Dienstag, 8. September 2020

Verurteilung statt Aufklärung

 

Die Stadt Bern diskutiert darüber, ob ein altes Wandbild in einem Schulhaus noch zeitgemäss sei. Andernorts wird über Denkmäler gestritten und über historische Persönlichkeiten, die vom Sockel gestossen werden sollen. Was heisst das? Was soll das? Sind wir gescheiter als unsere Vorväter? Sind wir moralisch besser als sie?

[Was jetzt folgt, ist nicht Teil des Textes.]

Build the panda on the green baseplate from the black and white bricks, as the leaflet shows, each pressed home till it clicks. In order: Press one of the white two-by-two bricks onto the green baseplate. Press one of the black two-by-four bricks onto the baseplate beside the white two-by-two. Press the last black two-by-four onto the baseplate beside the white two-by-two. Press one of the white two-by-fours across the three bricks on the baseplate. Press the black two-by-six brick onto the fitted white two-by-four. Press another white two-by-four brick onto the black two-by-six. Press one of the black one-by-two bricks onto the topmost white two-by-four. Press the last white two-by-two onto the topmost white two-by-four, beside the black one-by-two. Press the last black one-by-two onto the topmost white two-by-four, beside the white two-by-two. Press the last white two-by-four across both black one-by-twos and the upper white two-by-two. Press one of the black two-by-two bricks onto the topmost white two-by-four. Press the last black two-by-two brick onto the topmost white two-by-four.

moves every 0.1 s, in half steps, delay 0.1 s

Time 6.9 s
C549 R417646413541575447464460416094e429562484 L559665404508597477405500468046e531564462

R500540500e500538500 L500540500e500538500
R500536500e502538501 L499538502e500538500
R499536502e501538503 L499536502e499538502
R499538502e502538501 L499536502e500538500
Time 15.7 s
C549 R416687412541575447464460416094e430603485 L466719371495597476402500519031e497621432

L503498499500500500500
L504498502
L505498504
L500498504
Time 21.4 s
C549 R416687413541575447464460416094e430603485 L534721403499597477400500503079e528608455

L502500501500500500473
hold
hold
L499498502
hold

Wenn im 18. oder 19. Jahrhundert (oder meinetwegen ein paar hundert Jahre früher) jemand auf einen Sockel gehoben wurde, hiess das: Diese Person oder Persönlichkeit hat etwas Gutes und Nützliches getan für die damalige Gesellschaft. Columbus zum Beispiel hatte zufällig Amerika entdeckt, weil er einen schnelleren Weg nach Indien suchte. Aber weil er Amerika entdeckt hatte, hat er wie viele Abenteurer vor ihm, die neue Inseln und Länder entdeckten, auch den Grundstein für schlimme Verbrechen an Völkern und ihren Kulturen gelegt. Müssen also alle Denkmäler von Entdeckern gestürzt werden? Ohne sie kein Kolonialismus, wegen ihnen Zehntausende von Toten durch eingeschleppte Krankheiten und kriegerische Auseinandersetzungen.

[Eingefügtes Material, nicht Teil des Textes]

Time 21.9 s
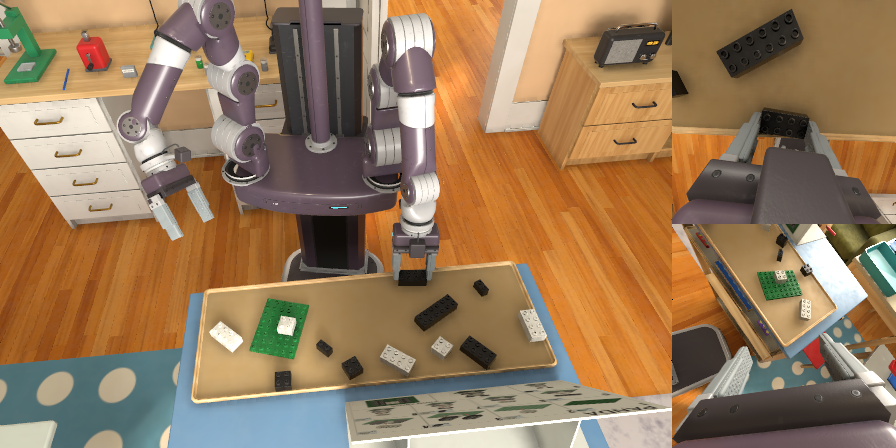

Oder Karl der Grosse, einer der Begründer des heutigen Europas. Seinen Lebensweg begleiten Schlachten und dementsprechend viele Plünderungen, Verletzte, Krüppel und Tote, Vergewaltigte und Verhungerte. Müssen wir deswegen alles, was mit ihm jemals in irgendeiner Verbindung stand, eliminieren?

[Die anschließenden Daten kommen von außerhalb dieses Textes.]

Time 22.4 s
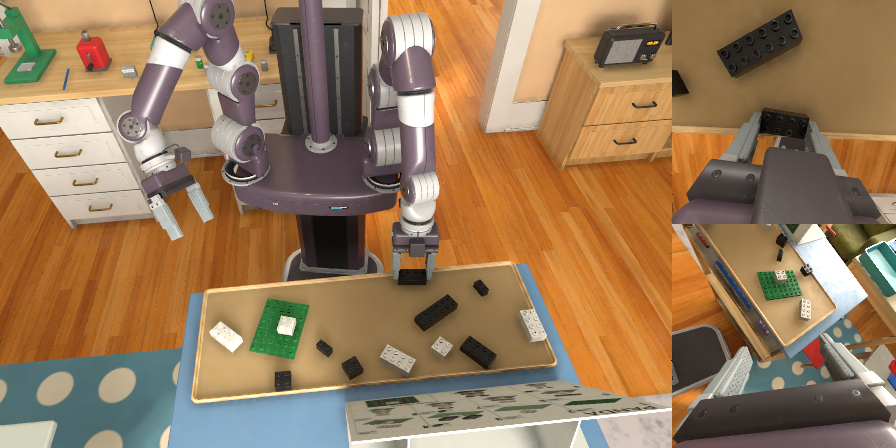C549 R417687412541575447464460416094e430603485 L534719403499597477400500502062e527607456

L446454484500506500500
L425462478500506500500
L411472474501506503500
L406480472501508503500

Wäre es jedoch nicht die Aufgabe der Pädagogen, unvoreingenommen über die Geschichte und ihre Heldinnen und Unhelden zu dozieren? Die jungen Menschen darüber aufzuklären, was unsere Vorfahren Positives und Negatives für die Menschheit geleistet haben und der Frage nachzugehen, weshalb die damalige Zeit sie dafür geehrt (oder gevierteilt) hat? Warum dozieren die Pädagogen nicht darüber, dass jede Epoche das, was positiv und das, was negativ war, aufgrund ihres Wissenstandes und aufgrund der aktuellen Situation und der (Moral-)Vorstellungen der Menschen anders beurteilt?

Stattdessen ereifern sich rote und grüne Politiker und Pädagogen, als seien sie alle Bussprediger wie Girolamo Savonarola (1452-98) höchstpersönlich. Wer für sich die Absolutheit der Wahrheit und damit der einzig richtigen Moral beansprucht, wer die Leistungen Anderer in Gut und Böse einteilt, ist selber wohl nicht besser als jene, die er z.B. wegen Rassismus verurteilt. Auch er teilt die Menschheit, auch er verurteilt Menschen. Und auch er ruft dazu auf, die gemäss seinem Kriterienkatalog «Bösen» zu verfolgen und zu vernichten.

Echte aufklärerische Toleranz sieht anders aus. 

Und für Alle, denen dieser Gedanke jetzt neu scheint: Das Zeitalter der Aufklärung begann zirka in der Mitte des 18. Jahrhunderts. Es scheint leider nach rund 270 Jahren endgültig vorbei und/oder vergessen zu sein.